One single monarch held out against the general acquiescence in the new rule, and that was that strange survival of mediaevalism, the "Slavic Fox," the King of the Balkans. He debated and delayed his submissions. He showed an extraordinary combination of cunning and temerity in his evasion of the repeated summonses from Brissago. He affected ill-health and a great preoccupation with his new official mistress, for his semi-barbaric court was arranged on the best romantic models. His tactics were ably seconded by Doctor Pestovitch, his chief minister. Failing to establish his claims to complete independence, King Ferdinand Charles annoyed the conference by a proposal to be treated as a protected state. Finally he professed an unconvincing submission, and put a mass of obstacles in the way of the transfer of his national officials to the new government. In these things he was enthusiastically supported by his subjects, still for the most part an illiterate peasantry, passionately if confusedly patriotic, and so far with no practical knowledge of the effect of atomic bombs. More particularly he retained control of all the Balkan aeroplanes.
For once the extreme naïvetê of Leblanc seems to have been mitigated by duplicity. He went on with the general pacification of the world as if the Balkan submission was made in absolute good faith, and he announced the disbandment of the force of aeroplanes that hitherto guarded the council at Brissago upon the approaching fifteenth of July. But instead he doubled the number upon duty on that eventful day, and made various arrangements for their disposition. He consulted certain experts, and when he took King Egbert into his confidence there was something in his neat and explicit foresight that brought back to that ex-monarch's mind his half-forgotten fantasy of Leblanc as a fisherman under a green umbrella.
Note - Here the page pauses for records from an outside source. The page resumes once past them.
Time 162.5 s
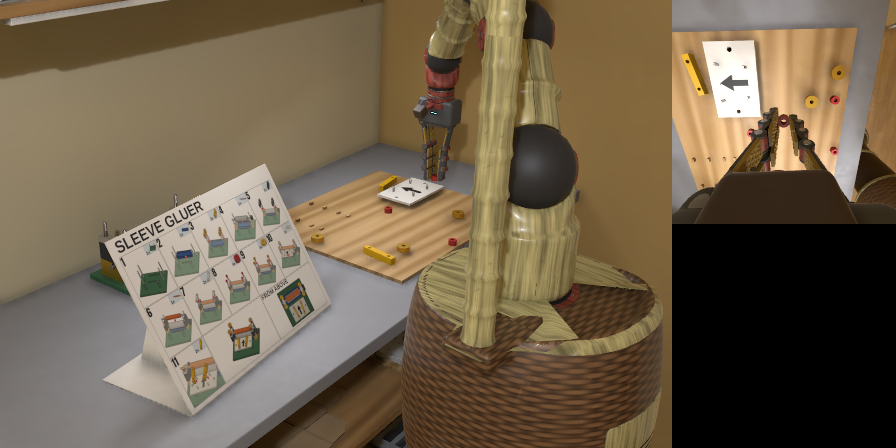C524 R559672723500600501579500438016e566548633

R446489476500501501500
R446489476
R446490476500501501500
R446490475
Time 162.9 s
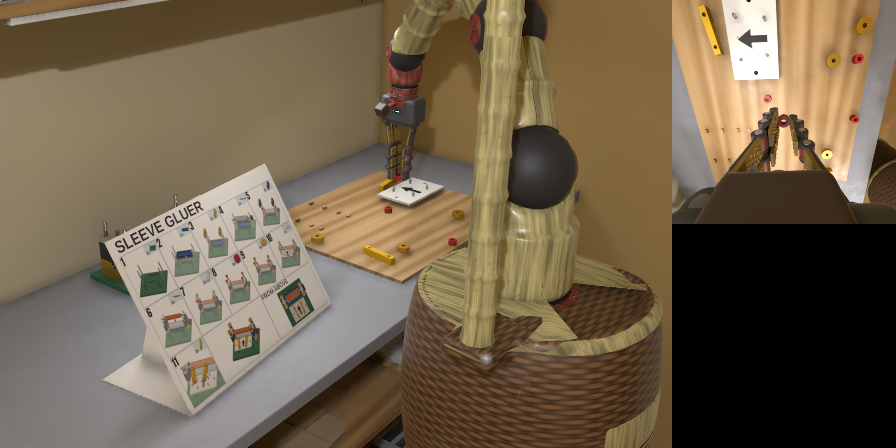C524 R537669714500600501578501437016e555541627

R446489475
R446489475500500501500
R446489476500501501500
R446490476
About five o'clock in the morning of the seventeenth of July one of the outer sentinels of the Brissago fleet, which was soaring unobtrusively over the lower end of the lake of Garda, sighted and hailed a strange aeroplane that was flying westward, and, failing to get a satisfactory reply, set its wireless apparatus talking and gave chase. A swarm of consorts appeared very promptly over the westward mountains, and before the unknown aeroplane had sighted Como, it had a dozen eager attendants closing in upon it. Its driver seems to have hesitated, dropped down among the mountains, and then turned southward in flight, only to find an intercepting biplane sweeping across his bows. He then went round into the eye of the rising sun, and passed within a hundred yards of his original pursuer.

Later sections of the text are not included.